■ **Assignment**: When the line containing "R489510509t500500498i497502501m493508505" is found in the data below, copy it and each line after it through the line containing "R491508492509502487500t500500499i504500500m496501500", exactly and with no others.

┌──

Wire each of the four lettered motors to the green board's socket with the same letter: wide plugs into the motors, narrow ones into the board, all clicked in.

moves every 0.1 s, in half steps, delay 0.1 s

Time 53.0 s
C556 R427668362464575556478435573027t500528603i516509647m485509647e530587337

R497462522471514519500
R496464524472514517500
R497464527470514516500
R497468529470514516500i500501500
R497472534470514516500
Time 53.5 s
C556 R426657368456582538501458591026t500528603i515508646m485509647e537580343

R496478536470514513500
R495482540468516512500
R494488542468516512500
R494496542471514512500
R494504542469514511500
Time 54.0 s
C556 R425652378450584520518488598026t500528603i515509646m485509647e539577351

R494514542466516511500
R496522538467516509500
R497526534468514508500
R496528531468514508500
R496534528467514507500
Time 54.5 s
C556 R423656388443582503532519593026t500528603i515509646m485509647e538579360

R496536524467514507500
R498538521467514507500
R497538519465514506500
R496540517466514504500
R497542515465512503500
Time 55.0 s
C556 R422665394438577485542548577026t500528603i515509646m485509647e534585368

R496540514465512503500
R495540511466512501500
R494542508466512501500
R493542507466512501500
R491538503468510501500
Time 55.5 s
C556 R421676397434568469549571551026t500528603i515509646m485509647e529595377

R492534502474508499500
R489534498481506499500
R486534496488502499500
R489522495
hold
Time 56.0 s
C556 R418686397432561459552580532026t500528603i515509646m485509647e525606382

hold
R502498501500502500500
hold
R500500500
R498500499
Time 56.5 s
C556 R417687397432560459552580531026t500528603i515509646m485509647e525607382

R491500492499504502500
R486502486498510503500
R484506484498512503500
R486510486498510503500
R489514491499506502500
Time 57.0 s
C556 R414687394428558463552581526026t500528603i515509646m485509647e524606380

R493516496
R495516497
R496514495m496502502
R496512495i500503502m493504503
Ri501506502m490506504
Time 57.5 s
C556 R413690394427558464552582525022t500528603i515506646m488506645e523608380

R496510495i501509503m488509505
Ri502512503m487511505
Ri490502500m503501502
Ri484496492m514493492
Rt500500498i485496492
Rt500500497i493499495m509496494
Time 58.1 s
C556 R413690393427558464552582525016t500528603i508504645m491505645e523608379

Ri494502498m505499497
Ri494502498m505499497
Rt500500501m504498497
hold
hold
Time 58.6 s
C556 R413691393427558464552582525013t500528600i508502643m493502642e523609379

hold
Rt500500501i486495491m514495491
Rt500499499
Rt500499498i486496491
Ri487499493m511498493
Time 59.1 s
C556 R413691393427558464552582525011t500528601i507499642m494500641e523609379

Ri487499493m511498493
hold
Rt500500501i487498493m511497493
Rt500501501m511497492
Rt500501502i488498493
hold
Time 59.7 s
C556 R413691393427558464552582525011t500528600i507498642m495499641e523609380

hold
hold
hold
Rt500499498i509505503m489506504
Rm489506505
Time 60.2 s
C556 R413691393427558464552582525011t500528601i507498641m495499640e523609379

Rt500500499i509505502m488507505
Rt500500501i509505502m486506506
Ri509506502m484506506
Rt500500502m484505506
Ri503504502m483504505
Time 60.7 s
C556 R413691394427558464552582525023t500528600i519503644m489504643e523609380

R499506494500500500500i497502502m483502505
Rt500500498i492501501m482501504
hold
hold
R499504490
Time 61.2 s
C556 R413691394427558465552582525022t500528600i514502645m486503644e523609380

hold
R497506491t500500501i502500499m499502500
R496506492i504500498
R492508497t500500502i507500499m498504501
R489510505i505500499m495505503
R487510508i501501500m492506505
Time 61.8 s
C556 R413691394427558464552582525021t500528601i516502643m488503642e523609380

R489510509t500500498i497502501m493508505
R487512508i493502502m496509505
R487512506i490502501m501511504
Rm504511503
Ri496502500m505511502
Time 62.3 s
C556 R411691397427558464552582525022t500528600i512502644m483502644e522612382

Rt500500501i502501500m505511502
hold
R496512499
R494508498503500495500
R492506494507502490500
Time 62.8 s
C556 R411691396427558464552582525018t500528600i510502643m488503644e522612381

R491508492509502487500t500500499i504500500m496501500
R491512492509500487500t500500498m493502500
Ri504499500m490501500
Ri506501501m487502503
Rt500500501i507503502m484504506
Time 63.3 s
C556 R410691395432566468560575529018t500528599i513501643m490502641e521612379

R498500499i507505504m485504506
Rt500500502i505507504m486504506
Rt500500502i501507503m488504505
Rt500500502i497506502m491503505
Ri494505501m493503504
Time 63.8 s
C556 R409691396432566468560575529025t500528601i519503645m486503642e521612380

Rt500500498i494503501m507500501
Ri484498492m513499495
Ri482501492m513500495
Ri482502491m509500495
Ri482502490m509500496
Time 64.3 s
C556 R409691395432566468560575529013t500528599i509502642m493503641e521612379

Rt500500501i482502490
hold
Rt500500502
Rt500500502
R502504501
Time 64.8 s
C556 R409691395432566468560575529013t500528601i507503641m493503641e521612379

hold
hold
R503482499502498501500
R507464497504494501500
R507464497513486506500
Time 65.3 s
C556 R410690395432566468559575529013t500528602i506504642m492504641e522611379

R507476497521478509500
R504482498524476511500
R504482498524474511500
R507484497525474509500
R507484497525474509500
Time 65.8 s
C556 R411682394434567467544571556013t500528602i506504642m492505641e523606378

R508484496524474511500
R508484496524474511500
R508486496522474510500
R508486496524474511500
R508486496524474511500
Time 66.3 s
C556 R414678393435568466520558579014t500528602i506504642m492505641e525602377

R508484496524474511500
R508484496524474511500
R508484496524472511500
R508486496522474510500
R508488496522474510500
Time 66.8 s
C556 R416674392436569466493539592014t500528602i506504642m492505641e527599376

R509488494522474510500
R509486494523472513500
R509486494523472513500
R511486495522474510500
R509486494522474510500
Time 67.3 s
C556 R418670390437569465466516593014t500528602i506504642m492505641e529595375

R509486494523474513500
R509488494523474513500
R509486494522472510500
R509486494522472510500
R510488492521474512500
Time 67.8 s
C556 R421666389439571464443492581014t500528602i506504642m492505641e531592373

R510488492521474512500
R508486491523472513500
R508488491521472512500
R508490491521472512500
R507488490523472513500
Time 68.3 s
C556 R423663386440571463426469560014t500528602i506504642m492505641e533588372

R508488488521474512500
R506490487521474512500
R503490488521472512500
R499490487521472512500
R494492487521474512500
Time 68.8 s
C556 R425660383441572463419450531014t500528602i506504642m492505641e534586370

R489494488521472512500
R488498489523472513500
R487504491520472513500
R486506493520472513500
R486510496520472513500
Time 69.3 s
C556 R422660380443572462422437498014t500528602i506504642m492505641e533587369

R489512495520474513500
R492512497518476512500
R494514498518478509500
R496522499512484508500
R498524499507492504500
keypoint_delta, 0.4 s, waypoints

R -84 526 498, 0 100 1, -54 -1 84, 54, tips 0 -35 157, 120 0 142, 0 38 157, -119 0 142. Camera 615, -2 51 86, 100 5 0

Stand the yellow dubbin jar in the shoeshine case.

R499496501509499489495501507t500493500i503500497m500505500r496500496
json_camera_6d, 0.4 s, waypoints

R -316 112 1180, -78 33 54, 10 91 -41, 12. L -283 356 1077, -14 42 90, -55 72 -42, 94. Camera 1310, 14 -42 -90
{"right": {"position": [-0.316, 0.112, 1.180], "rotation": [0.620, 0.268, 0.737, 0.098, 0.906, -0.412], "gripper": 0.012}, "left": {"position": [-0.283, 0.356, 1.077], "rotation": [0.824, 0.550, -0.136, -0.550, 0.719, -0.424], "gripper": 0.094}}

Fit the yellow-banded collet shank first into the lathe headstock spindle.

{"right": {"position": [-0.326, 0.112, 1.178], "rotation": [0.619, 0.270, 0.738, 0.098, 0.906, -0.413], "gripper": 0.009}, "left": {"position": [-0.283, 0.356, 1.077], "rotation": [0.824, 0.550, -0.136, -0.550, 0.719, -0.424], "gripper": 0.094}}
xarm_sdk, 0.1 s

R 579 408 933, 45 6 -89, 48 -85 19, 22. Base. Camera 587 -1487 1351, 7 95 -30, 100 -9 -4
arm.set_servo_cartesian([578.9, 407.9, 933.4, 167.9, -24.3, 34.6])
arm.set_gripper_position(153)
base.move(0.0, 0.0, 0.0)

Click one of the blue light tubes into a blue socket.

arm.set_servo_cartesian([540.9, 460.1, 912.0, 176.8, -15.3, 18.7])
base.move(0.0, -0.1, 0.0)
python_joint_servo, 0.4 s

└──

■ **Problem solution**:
R489510509t500500498i497502501m493508505
R487512508i493502502m496509505
R487512506i490502501m501511504
Rm504511503
Ri496502500m505511502
Time 62.3 s
C556 R411691397427558464552582525022t500528600i512502644m483502644e522612382

Rt500500501i502501500m505511502
hold
R496512499
R494508498503500495500
R492506494507502490500
Time 62.8 s
C556 R411691396427558464552582525018t500528600i510502643m488503644e522612381

R491508492509502487500t500500499i504500500m496501500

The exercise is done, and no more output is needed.